The most common bullish argument lately is based on the fact that nominal money market balances have gone parabolic in the past couple of years as the Fed raised interest rates. The obvious reason is that what investment pundits commonly call "cash" aka. corporate money markets and t-bills are now yielding more than both stocks AND Treasury bonds. In other words, the safest investment has the highest yield. Of course if the Fed starts aggressively cutting rates, then that rate of return will quickly fall. Which is why the yield curve is inverted, because investors are betting that over the long-term bonds will garner a higher return once the Fed begins easing. Especially when including potential for capital gains, which is non-existent for money market funds and very substantial for T-bonds.


Just today, yet another article today in the Wall Street Journal citing this "bullish factor". So, it's time for a reality check:



"Wall Street wants your money off the sidelines.

Rising interest rates drew trillions of dollars into money-market funds and other cash-like investments in the past two years, with more than $8.8 trillion parked in money funds and CDs as of the third quarter of 2023. Investors are optimistic that with rates poised to fall, people will redirect that money and fuel markets’ next leg higher"


FR: This article has a lot of anecdotal stories, but from an investment standpoint it's nearly useless. So, I looked around for other articles on this topic and I found this recent one from Morningstar/Marketwatch:


"Arguing that 'cash on the sidelines' is bullish for stocks is 'propaganda,' says Ned Davis strategist"


"Has anybody bothered to check the record?" Kalish asked, in a Thursday client note. "We have and here's what we found."

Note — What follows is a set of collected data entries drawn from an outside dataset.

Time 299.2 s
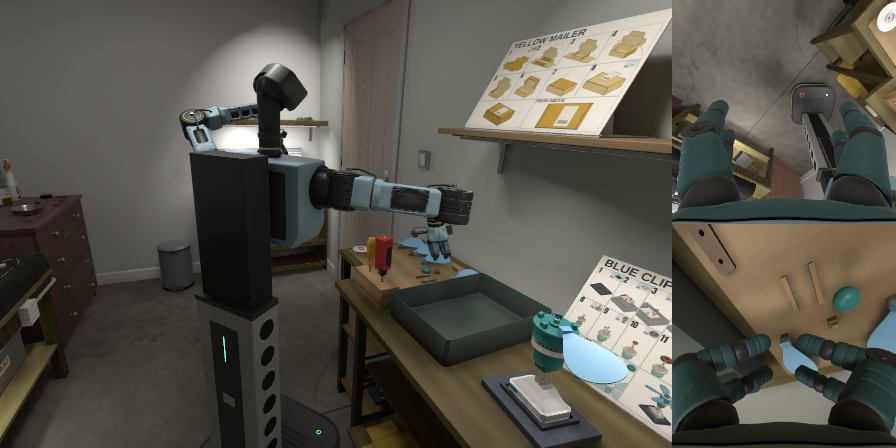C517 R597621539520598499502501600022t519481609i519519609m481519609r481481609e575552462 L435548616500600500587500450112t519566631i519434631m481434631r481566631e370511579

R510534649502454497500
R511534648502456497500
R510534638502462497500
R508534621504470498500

Of note, all three past periods of declines coincided with Federal Reserve moves to ease monetary policy while bolstering the economy, motivating investors to move money out of cash into higher-yielding assets


Importantly, these past declines in money-market assets came after big bear-market moves in equities that enticed investors back into stocks and out of cash"



FR: So, what it takes to move cash off the sidelines is a recession AND a bear market collapse.

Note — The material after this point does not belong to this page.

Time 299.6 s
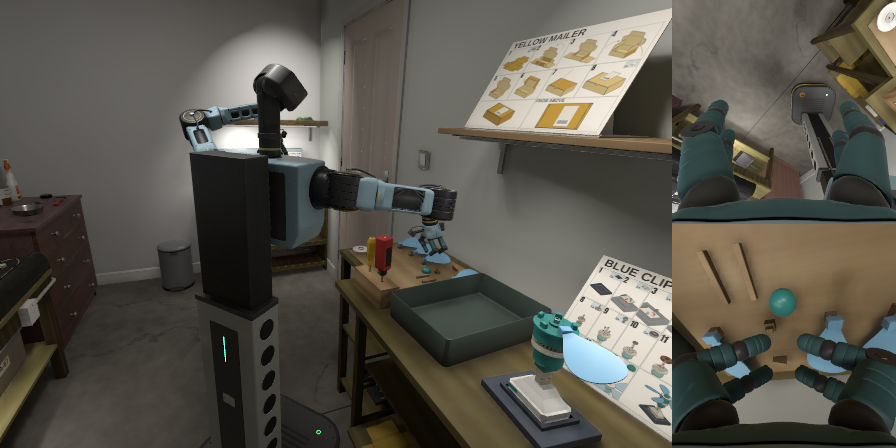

I decided to check these facts for myself so I downloaded the Retail Money Market data from FRED and then I divided it by CPI to make it comparable over time, going back 40 years to 1985.


Here is what I found:


Inflation-adjusted money markets ROSE in correlation to stocks and then fell when stocks fell. And inflation-adjusted money market balances are now the highest since Y2K.


So, in summary what is deemed to be a bullish factor is in fact a bearish factor. But, when people are not checking facts, they are free to believe whatever they want.